The estimation of parametric income distributions is useful for assessing inequality and poverty, and for welfare comparisons over time and space. This is particularly so when income data are available in grouped form, such as income and population shares, making the use of nonparametric methods less desirable.1 For more than a century considerable effort has been directed towards providing new parametric functional forms for income distributions. A major motivation of such studies has been to suggest functions with theoretical properties and statistical fits that are better than those of functions already appearing in the literature. The large number of functional forms that has been suggested includes, but is not limited to, the lognormal, gamma, Pareto, Weibull, Dagum, Singh-Maddala, beta-2, and generalized beta-2 distributions, and the quest continues. See Kleiber and Kotz (2003) for a comprehensive review. Despite the large number of distributions that have appeared, there has been no clear winner. An emerging 4-parameter distribution for income and other phenomena is the double Pareto–lognormal distribution (hereafter dPLN) developed by Reed (2003) and studied further by Reed and Jorgensen (2004). It has good properties with a sound theoretical justification (Reed, 2003), and, according to Reed and Wu (2008), provides a very good fit to income data.

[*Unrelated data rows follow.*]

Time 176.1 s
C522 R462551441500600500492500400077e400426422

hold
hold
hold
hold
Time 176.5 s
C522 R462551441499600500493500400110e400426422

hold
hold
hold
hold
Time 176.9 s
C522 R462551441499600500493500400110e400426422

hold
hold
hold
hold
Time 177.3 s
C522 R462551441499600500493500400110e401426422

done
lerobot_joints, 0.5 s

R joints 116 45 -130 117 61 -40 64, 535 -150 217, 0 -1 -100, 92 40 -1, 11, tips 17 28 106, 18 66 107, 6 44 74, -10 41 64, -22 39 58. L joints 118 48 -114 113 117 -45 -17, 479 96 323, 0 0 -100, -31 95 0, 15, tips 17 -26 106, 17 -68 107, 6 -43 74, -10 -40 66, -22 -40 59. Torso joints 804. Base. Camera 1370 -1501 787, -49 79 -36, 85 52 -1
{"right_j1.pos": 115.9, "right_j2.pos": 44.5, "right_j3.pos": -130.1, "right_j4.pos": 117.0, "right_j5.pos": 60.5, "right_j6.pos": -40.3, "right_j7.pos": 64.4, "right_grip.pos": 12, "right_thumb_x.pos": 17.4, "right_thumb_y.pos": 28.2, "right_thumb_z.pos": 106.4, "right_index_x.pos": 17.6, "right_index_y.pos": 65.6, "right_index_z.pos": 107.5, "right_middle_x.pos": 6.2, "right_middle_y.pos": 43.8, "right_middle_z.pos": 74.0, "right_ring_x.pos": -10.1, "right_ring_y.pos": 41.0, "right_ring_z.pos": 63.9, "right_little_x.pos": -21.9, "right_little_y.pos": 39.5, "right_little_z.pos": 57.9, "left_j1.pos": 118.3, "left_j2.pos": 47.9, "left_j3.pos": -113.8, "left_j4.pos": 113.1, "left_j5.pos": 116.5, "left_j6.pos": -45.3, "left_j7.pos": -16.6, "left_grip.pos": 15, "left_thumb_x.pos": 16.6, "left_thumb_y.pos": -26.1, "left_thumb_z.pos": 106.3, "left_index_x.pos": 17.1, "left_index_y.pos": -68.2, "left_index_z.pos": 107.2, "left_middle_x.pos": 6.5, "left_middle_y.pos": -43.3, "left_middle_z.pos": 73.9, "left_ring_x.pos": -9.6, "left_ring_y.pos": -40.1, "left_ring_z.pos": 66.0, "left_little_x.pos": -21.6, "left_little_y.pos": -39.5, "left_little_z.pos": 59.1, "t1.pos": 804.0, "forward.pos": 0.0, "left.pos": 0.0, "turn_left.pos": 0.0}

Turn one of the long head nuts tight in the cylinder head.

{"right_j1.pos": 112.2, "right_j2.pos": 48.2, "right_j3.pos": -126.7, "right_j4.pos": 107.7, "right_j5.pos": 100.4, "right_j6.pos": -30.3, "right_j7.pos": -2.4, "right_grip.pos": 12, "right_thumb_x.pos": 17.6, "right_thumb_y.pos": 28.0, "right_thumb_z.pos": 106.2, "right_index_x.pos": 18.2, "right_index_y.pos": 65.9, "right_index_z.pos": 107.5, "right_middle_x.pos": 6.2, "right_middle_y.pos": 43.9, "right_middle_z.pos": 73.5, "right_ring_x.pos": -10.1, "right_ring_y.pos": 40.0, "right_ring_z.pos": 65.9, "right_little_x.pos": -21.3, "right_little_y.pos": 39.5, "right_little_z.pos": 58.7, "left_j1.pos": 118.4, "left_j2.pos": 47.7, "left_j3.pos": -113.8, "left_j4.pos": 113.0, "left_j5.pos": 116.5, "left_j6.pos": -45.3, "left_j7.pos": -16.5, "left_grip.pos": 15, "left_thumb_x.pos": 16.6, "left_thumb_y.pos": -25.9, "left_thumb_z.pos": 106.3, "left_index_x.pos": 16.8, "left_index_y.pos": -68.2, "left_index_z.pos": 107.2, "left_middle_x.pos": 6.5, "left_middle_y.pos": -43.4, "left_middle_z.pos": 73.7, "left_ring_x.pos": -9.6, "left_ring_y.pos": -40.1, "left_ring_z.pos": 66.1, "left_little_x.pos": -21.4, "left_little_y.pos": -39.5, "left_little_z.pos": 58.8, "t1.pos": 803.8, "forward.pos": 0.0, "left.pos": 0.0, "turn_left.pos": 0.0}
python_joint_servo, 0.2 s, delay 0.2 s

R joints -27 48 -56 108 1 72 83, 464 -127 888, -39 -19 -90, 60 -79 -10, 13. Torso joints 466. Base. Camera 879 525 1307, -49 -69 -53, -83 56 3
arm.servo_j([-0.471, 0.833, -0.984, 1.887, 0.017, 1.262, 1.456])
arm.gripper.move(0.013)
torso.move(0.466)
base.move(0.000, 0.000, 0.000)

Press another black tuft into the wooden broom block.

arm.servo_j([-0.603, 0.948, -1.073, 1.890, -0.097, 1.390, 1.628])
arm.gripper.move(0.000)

The purpose of this paper is to provide some further results for this distribution. We derive closed form solutions for various inequality and poverty measures in terms of the parameters of the dPLN distribution and show how they relate to the corresponding inequality and poverty measures for the lognormal and Pareto distributions. When grouped data are available as income and population proportions, and mean income is also observed, enabling calculation of group mean incomes, the generalized method of moments (GMM) framework developed in Hajargasht et al. (2012) is convenient for estimation. We provide the moment distribution functions which are required for estimating the dPLN distribution within this framework. Results from estimating this model are compared with those from estimating another leading 4-parameter distribution known as the generalized beta of the second kind (hereafter GB2), developed by McDonald (1984) and McDonald and Xu (1995). Using grouped data from ten regions (China rural, China urban, India rural, India urban, Pakistan, Russia, Poland, Brazil, Nigeria and Iran), we estimate the GB2, a 3-parameter Pareto–lognormal, and the dPLN distributions, and compare their performance in terms of goodness of fit. The results suggest that all three distributions provide good fits, and there is not one particular distribution that dominates the others over all datasets.

The paper is organized as follows. In Section 2 we briefly review the dPLN distribution. Expressions are provided for its moments and moment distribution functions, and for various inequality and poverty measures. The GB2 distribution that we later compare with the dPLN is reviewed in Section 3. 2 Pareto–lognormal income distributions, 3 The generalized beta distribution of the second kind contain results about the dPLN and GB2 distributions that are useful irrespective of whether or not the data are in grouped form. In Section 4 we summarize the GMM methodology developed in Hajargasht et al. (2012) for using grouped data to estimate the parameters of a general income distribution, and show how it can be applied to the dPLN distribution. This methodology draws on the results for moments and moment distribution functions that are provided in Section 2. Section 5 contains a description of the data used to illustrate the theoretical framework, and the results. The results include parameter estimates and their standard errors, test results for excess moment conditions, mean-square-error comparisons for goodness-of-fit, Gini and Theil coefficients, and coefficients of variation. Concluding remarks are provided in Section 6.

Section snippets

Pareto–lognormal income distributions

The probability density function (pdf) of the dPLN distribution with parameters (m, σ, α, β) isfdPLNymσαβ=αβα+βyϕlnymσRx1+Rx2y>0where R(t) = [1  Φ(t)]/ϕ(t) is a Mills' ratio, ϕ(.) and Φ(.) are, respectively, the pdf and cumulative distribution function (cdf) for a standard normal random variable,x1=ασlnymσandx2=βσ+lnymσ.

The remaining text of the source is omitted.